The rest of this paper is organized as follows: In Sect. 2, a survey of related works is given. Section 3 bears on the strategy. Experimental evaluations and a comparative analysis are presented and discussed in Sect. 4. Section 5 is dedicated to the implementation details. The advantages and future work of the DNIN are reported in Sect. 6. The work is concluded in the last section.

2 Related works

Several techniques have been used to improve the performance of CNN: Increasing depth [31], increasing the width [19], modification of the convolution parameters [6, 32, 33] or pooling [34,35,36,37,38,39,40,41,42] change the activation function [27, 28, 43, 44] and reduce the number of parameters and resources. It should be noted that the depth and the width designate the capacity of the CNN, the depth of the network means the number of layers, and the width of the network refers to the number of units of each layer. The number of feature maps (channels) in each layer can represent the width of the CNNs. It is widely recognized that the depth of Deep convolutional neural network (DCNN) is one of the major differences between DCNNs and traditional artificial neural networks [17] [45]. The increase in the depth can make the formation of deep networks more difficult and slower training time and introduces several challenges such as the vanishing gradients problem, the reduction reuse characteristics during the forward propagation. To reduce this problem, several approaches are proposed such as residual block [6], batch normalization [46] and dropout [47].

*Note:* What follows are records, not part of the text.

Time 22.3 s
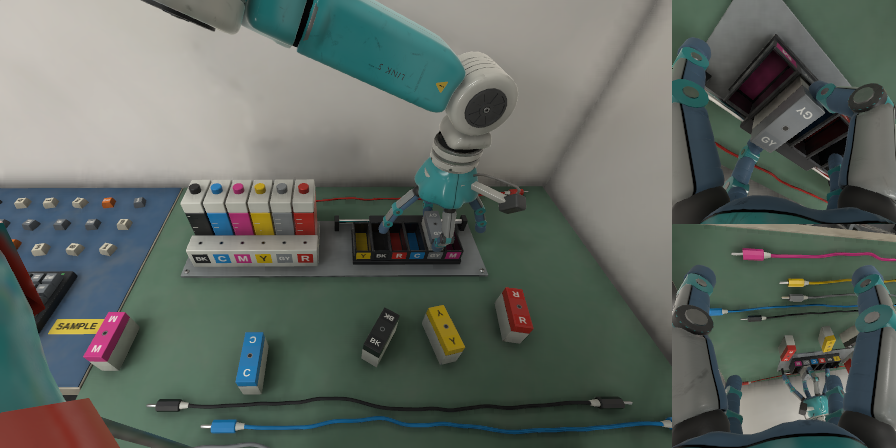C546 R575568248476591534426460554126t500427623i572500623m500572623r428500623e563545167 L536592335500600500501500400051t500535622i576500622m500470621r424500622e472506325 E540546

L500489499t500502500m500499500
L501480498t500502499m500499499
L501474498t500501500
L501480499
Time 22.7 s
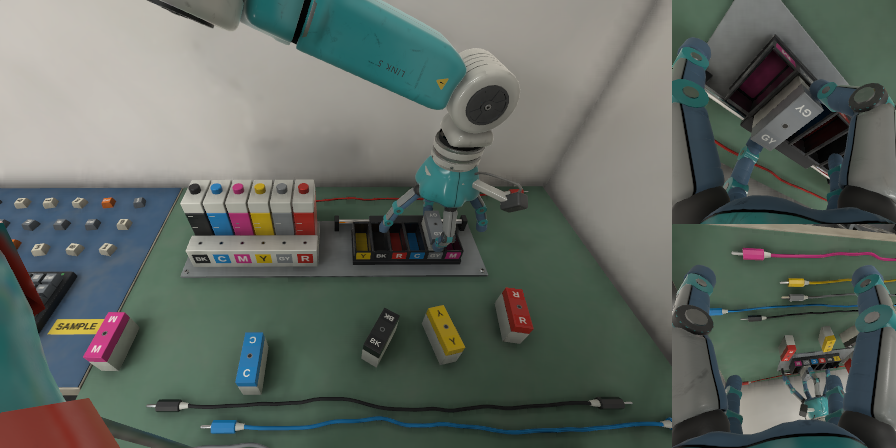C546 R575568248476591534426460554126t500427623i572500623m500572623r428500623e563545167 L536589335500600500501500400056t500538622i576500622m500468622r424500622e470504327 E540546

In [6], He et al. presented a residual learning framework comprising a link around each of the two convolutional layers, adding both the original hijacked data and their results from the convolution function. In [27], the Maxout network provided a solution to the vanishing gradients problem. He tends to over-adjust the training database without using a regularization layer of the model. In [28], a Maxout network in Maxout network (MIM) model more complex than the maxout network [27] is proposed. This MIM model [28] integrates a number k of maxout units that are stacked in a MIM block. A MIM network with k = 2 produces the best result. In [30], the authors presented a new formulation, deeply supervised networks (DSN) to minimize classification errors while making the learning process of hidden layers direct and transparent.

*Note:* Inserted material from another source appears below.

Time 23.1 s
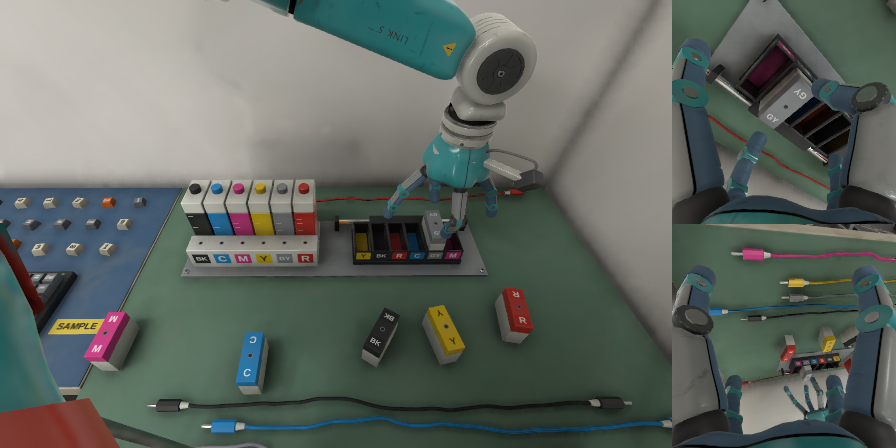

Among the first CNNs for image classification, we find AlexNet [1], which won the ILSVRC [48] in 2012, and it is the first architecture to use the rectified linear unit (ReLU) for the activation function, aiming at improving the rate of convergence by attenuating the vanishing gradients problem. In 2013, Zeiler and Fergus introduced a multilayer de-convolutional neuron network [2] that reduced the ImageNet error rate from 16.4 to 11.7%. This reduction in the error rate is due to the modification of the topology of AlexNet [1] by reducing the convolution filters size of the first layer from (11 × 11, S = 4) to (7 × 7, S = 2) and increasing the number of convolutional kernel of the third, fourth and fifth of this convolutional layer. In 2014, several topologies with different numbers of layers ranging from 11 to 19 were proposed in [9]. The VGG-16 [3] has a homogeneous and regular structure of 16 layers. In the VGG-16 [3], the convolution filters (7 × 7 with a stride of 2) are replaced by three convolution filters of sizes (3 × 3, S = 1, P = 1) in order to increase the number of activation functions and to keep the same resulting dimension by reducing the number of parameters and the calculation complexity. It is noted that the width of VGG 16 [3] starts from 64 and increases two convolution layers by a factor of two. In 2014, GoogLeNet [4] was introduced by Christian Szegedy et al., the main target of this architecture was to reduce the cost of calculation and the number of parameters, while offering a high accuracy through the reduction in the dimension of the channel follows to exploit the 1 × 1 convolution layer before the 3 × 3 and 5 × 5 layers. In [4] and [5], a global average pooling layer is exploited at the last layer, instead of using a fully connected layer that is traditionally used in conventional CNNs to reduce the density of connections.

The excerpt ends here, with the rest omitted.